Notre correspondant a raison. La main-d’oeuvre gouvernementale compte des milliers de gens honnêtes faisant un travail honnête — et en partie utile. Le problème, c’est que dans la mesure où ce travail n’est pas soumis aux lois du marché, on ne sait jamais à quel point il est utile. Quand une chose vaut-elle la peine d’être faite ? Lorsque les gens sont prêts à vous payer pour ça. Comment savoir quand il faut en faire plus ? Lorsque le profit ajusté au risque que vous engrangez dépasse le taux que vous pourriez obtenir en prêtant votre argent au gouvernement, sans risque. Pourquoi tant de gens veulent-ils prêter de l’argent au gouvernement US actuellement ? Parce que le rendement des autres investissements est si bas… et le risque si élevé.

Les marchés découvrent constamment jusqu’à quel point les choses sont utiles et désirables. Les prix changent sans arrêt. Une chose grimpe… une autre chute… dirigeant toujours les producteurs et les consommateurs vers une utilisation optimale de leur argent.

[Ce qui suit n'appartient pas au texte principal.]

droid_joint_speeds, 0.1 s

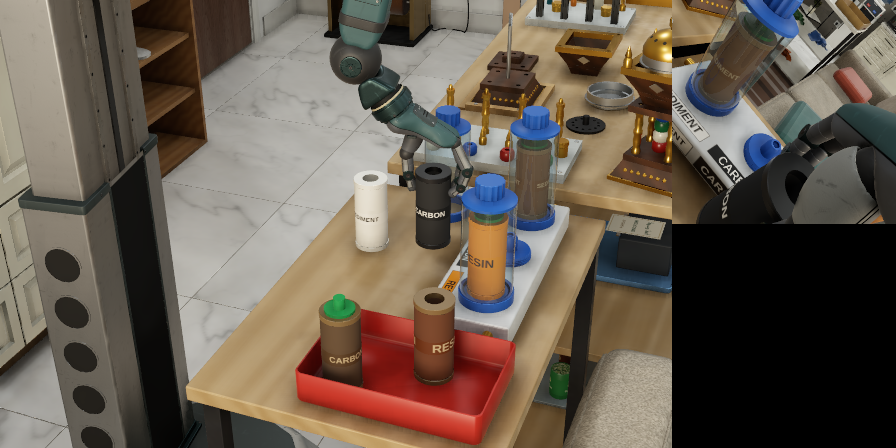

▪ Mais les autoroutes, les guerres et les bureaucraties ne sont pas valorisées par les marchés. On ne sait donc jamais ce qu’elles valent. Dans une vraie guerre, un pays pourrait être prêt à verser jusqu’à son dernier centime pour faire reculer l’ennemi. Mais qu’en est-il des « guerres de choix » comme celles d’Irak ou d’Afghanistan ? Combien valent-elles vraiment ? Personne ne le sait. Et personne ne s’en soucie vraiment. Elles deviennent simplement quelques programmes gouvernementaux de plus… ponctionnant éternellement des ressources qui devraient aller à l’économie réelle. Il y a des dizaines… des centaines… de programmes gouvernementaux mis en place durant la Grande dépression et qui sont encore en vie. Chacun a grandi année après année… et chacun emploie désormais des milliers de travailleurs bien payés. Chaque employé reçoit non seulement un salaire, mais également une couverture sociale et une retraite… et il a besoin d’un bureau où travailler et un endroit où garer sa voiture. Que fait-il ? Que se passerait-il s’il arrêtait de le faire ? Personne ne le sait.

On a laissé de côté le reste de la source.